Haters gonna hate, hate, hate that they can’t stream Swift’s latest

It feels like Taylor Swift has been everywhere lately—mentoring would-be stars on The Voice, performing “Welcome to New York” atop one of the city’s skyscrapers, joining New York City’s tourism department. One place she’s not, though, is Spotify, one of the world’s most popular streaming services.

Swift’s new pop album, 1989, debuted in stores and on iTunes on Monday, but it’s nowhere to be seen on Spotify or other streaming services like Pandora. The album is widely expected to be the best-selling release of the year, so its absence from the online services is notable.

But it shouldn’t come as a surprise to anyone that Swift maintains tight control over how fans access her music. The singer kept her last album, Red, off Spotify when it dropped in 2012. And in a Wall Street Journal op-ed earlier this year, Swift lumped streaming in with file sharing and piracy as reasons that album sales have shrunk dramatically over the last decade and a half.

“It’s my opinion that music should not be free, and my prediction is that individual artists and their labels will someday decide what an album’s price point is,” Swift wrote. “I hope they don’t underestimate themselves or undervalue their art.”

Digital album sales, which were supposed to be the life raft that saved the flailing music industry after the Napster era, declined nearly 12% in the first half of 2014. Some people like Swift have blamed the decline on streaming services, which jumped 42% in usage during the same period. Artists make considerably less money when a fan listens to a track on Spotify rather than buying a track outright, but the streaming service says that as it achieves scale it will be able to pay artists even more than they’re able to earn selling discrete units.

Other big-name artists have recently followed Swift’s lead. Beyonce’s surprise December album still isn’t available on Spotify, while Coldplay’s 2014 release Ghost Stories arrived on the streaming service four months after the physical version debuted. The Black Keys, who have long opposed Spotify’s model, have also kept their latest LP off the service.

For its part, Spotify says it wants to bring 1989 to its users, and the company did eventually manage to get Red up and streaming. “There are over 40 million music fans on Spotify and Taylor Swift has nearly 2 million active followers on the service who will be disappointed by this decision,” Spotify spokesman Graham James said in an email. “We are working to bring this album to fans on Spotify as soon as possible.”
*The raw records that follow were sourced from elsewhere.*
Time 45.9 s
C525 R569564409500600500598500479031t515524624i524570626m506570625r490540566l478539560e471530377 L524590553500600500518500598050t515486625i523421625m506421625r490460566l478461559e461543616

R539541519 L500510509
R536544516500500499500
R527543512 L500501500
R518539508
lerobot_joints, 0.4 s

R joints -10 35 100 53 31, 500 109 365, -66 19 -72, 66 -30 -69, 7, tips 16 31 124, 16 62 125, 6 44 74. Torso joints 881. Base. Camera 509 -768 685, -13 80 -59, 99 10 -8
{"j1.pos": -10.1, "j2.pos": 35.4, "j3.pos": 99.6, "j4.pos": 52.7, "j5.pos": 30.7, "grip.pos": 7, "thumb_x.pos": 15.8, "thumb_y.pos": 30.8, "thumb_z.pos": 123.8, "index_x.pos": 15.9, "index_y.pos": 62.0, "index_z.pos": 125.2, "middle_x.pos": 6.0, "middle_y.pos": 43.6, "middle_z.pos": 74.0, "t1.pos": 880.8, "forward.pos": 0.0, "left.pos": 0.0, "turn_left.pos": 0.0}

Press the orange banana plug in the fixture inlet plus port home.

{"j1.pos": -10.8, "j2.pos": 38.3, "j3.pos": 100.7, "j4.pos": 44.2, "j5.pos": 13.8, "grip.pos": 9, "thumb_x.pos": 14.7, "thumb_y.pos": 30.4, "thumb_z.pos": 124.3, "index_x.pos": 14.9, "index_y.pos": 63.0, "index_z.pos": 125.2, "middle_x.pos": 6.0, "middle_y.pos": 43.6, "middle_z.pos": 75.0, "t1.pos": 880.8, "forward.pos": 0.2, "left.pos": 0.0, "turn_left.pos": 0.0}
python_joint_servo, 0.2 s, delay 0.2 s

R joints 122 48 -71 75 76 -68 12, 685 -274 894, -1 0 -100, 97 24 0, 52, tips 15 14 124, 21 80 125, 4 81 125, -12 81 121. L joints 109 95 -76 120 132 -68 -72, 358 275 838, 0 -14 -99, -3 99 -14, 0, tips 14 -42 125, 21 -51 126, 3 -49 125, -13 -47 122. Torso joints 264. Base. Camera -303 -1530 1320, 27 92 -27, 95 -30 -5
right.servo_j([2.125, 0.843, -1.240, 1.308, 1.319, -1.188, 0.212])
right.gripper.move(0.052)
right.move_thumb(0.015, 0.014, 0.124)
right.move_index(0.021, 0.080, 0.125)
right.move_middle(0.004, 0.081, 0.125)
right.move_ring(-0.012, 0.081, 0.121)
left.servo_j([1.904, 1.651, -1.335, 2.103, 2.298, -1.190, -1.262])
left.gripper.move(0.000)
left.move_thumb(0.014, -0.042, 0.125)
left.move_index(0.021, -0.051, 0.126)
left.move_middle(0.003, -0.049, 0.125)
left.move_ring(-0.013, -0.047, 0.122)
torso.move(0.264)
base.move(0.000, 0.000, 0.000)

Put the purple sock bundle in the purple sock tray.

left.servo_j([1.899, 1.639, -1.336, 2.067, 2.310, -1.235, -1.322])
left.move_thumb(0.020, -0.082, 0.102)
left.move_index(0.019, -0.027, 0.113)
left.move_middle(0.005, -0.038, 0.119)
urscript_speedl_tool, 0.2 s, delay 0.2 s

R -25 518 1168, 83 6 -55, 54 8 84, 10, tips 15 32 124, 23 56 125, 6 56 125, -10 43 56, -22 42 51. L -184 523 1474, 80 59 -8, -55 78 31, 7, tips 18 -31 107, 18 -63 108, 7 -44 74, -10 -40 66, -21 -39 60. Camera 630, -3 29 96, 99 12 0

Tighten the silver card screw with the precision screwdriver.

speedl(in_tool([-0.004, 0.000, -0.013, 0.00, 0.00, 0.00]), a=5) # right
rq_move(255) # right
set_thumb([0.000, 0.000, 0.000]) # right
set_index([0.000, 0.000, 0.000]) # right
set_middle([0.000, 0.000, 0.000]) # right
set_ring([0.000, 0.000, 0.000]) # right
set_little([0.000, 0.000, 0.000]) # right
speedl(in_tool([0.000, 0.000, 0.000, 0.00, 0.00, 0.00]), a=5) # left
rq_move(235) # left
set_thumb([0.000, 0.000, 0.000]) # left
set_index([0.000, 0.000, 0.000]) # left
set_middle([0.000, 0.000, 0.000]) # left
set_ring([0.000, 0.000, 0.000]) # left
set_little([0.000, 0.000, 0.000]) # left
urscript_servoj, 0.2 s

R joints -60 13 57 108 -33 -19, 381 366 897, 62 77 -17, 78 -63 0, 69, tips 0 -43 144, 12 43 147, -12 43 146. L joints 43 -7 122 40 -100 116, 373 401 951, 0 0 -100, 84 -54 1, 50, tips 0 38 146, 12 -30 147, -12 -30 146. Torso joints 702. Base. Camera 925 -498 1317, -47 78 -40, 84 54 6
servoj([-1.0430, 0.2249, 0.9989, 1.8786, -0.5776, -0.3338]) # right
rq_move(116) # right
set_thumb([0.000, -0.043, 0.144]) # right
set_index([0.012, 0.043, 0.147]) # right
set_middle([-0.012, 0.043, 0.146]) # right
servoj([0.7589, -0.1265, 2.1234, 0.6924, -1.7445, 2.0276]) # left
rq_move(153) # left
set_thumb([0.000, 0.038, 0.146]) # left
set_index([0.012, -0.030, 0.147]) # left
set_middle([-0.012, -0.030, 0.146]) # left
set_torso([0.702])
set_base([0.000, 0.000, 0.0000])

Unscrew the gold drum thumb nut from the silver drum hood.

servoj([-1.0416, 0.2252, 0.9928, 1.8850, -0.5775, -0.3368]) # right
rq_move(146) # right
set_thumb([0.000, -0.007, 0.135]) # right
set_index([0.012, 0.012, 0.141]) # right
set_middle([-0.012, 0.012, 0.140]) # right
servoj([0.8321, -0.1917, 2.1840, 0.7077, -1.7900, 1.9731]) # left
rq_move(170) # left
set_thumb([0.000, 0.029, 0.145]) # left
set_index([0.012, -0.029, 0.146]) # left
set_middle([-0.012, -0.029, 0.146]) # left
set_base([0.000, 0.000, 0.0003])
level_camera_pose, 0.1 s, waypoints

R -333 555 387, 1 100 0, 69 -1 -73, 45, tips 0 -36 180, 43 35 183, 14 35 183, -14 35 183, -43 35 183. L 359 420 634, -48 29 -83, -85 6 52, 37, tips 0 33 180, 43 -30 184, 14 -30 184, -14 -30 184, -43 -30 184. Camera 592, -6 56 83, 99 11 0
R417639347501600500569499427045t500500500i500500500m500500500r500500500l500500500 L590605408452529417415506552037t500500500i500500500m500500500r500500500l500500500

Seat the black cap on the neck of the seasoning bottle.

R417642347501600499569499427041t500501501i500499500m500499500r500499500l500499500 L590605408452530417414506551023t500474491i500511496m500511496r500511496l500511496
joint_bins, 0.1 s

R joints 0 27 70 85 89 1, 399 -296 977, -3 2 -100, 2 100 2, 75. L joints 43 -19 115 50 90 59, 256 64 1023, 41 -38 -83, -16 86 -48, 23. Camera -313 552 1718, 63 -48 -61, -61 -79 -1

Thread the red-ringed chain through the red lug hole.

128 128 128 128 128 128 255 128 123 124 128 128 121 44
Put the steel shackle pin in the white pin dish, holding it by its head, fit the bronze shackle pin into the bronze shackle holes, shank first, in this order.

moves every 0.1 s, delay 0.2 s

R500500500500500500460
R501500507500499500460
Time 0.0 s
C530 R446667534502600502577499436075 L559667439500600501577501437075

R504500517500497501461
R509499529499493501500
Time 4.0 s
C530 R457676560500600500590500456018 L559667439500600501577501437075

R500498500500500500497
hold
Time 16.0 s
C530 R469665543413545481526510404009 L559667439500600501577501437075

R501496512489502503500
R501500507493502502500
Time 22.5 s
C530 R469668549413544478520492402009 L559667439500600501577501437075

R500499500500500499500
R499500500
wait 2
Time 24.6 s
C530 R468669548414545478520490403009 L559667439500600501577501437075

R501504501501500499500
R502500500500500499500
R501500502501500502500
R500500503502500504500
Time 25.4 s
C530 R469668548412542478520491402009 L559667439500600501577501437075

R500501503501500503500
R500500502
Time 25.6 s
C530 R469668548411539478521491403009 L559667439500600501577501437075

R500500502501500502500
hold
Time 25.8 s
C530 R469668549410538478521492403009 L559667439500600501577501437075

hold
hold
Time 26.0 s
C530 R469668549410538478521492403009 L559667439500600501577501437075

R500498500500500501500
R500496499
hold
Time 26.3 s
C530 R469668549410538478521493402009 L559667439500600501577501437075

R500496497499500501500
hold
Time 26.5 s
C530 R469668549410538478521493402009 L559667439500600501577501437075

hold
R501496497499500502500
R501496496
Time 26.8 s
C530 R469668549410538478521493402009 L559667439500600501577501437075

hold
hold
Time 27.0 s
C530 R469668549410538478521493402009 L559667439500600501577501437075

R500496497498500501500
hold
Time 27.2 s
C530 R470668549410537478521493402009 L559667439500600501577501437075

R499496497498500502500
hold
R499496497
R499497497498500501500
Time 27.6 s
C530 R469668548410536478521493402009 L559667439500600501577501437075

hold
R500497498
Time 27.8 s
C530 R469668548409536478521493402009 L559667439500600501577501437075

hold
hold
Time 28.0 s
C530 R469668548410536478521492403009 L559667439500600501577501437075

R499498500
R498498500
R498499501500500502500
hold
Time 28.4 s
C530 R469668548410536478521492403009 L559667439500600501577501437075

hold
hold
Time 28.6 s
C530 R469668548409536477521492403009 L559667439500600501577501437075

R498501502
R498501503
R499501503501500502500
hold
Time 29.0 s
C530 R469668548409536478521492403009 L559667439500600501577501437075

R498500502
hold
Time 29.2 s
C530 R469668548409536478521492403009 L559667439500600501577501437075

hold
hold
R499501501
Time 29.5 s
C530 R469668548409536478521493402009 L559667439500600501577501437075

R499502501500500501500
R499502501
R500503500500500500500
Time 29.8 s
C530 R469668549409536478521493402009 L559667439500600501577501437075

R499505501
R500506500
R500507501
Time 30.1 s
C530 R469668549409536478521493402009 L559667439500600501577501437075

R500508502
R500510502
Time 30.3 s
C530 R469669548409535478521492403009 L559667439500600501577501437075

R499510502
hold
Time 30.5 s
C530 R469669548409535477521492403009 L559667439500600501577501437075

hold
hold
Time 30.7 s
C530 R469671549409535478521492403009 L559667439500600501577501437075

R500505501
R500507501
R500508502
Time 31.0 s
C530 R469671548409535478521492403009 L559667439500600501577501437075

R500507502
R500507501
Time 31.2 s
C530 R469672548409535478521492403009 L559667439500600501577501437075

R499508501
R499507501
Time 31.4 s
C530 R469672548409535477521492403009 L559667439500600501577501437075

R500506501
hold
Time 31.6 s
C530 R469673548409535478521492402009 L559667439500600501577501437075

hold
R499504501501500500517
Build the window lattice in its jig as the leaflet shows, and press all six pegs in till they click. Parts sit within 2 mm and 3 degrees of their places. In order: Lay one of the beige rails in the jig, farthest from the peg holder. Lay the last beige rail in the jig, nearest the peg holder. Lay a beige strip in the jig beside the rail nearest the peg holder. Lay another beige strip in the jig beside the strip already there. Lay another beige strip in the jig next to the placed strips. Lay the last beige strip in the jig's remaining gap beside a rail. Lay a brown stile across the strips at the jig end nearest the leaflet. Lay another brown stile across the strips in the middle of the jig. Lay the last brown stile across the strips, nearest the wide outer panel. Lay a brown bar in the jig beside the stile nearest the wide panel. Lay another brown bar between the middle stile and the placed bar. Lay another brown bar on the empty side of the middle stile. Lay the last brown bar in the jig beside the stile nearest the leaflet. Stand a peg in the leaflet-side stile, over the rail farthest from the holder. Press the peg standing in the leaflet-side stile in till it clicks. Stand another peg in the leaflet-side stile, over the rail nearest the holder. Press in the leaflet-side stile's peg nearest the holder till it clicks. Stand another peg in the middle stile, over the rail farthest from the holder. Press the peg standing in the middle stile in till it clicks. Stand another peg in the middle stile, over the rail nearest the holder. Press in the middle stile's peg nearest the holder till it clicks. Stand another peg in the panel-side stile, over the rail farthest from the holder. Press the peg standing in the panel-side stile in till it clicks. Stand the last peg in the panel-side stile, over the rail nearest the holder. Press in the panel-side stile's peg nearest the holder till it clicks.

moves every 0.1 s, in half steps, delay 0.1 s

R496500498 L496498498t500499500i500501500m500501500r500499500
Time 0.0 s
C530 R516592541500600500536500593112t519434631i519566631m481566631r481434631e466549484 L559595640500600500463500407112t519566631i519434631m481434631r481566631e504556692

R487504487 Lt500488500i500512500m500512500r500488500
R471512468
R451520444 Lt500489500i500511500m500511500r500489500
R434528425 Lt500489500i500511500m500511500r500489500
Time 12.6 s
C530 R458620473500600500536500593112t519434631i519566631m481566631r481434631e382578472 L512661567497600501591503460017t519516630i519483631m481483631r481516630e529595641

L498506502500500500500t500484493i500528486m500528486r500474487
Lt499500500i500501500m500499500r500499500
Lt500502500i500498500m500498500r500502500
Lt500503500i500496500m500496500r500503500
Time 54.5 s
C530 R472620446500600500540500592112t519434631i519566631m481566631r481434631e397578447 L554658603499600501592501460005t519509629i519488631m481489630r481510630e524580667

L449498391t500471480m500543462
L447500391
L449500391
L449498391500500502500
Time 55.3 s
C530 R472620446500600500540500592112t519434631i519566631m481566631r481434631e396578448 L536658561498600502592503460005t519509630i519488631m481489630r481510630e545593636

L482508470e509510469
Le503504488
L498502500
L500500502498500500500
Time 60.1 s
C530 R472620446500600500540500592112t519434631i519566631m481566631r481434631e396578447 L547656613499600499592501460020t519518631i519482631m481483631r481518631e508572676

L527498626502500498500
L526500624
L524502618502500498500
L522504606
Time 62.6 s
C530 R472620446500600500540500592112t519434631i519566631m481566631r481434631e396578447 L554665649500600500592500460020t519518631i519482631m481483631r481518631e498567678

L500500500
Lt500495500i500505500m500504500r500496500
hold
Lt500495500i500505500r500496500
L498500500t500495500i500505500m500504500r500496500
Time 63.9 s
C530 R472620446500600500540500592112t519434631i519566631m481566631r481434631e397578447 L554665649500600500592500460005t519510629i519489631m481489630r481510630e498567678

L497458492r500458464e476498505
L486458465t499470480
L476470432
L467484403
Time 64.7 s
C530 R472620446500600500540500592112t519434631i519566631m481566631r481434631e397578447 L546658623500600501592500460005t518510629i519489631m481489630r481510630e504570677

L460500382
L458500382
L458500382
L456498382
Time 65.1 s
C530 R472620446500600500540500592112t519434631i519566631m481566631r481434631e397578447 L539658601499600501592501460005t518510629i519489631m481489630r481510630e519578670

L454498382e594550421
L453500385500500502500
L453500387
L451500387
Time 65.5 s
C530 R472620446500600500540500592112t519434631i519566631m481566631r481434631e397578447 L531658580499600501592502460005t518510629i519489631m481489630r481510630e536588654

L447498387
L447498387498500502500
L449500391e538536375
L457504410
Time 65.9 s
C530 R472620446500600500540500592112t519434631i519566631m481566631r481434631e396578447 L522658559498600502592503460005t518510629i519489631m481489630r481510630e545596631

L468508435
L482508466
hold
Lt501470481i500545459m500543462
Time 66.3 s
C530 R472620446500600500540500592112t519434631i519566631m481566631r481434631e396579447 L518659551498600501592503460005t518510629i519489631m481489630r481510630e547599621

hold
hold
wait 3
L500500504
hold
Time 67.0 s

As consumer habits shift and streaming becomes more popular, artists will likely face more pressure to release their albums online immediately. But with 1989’s first-week sales estimated at 900,000 units, it’s hard to argue that Swift is behind the times. “Music is art, and art is important and rare,” she wrote in the Journal. “Important, rare things are valuable. Valuable things should be paid for.”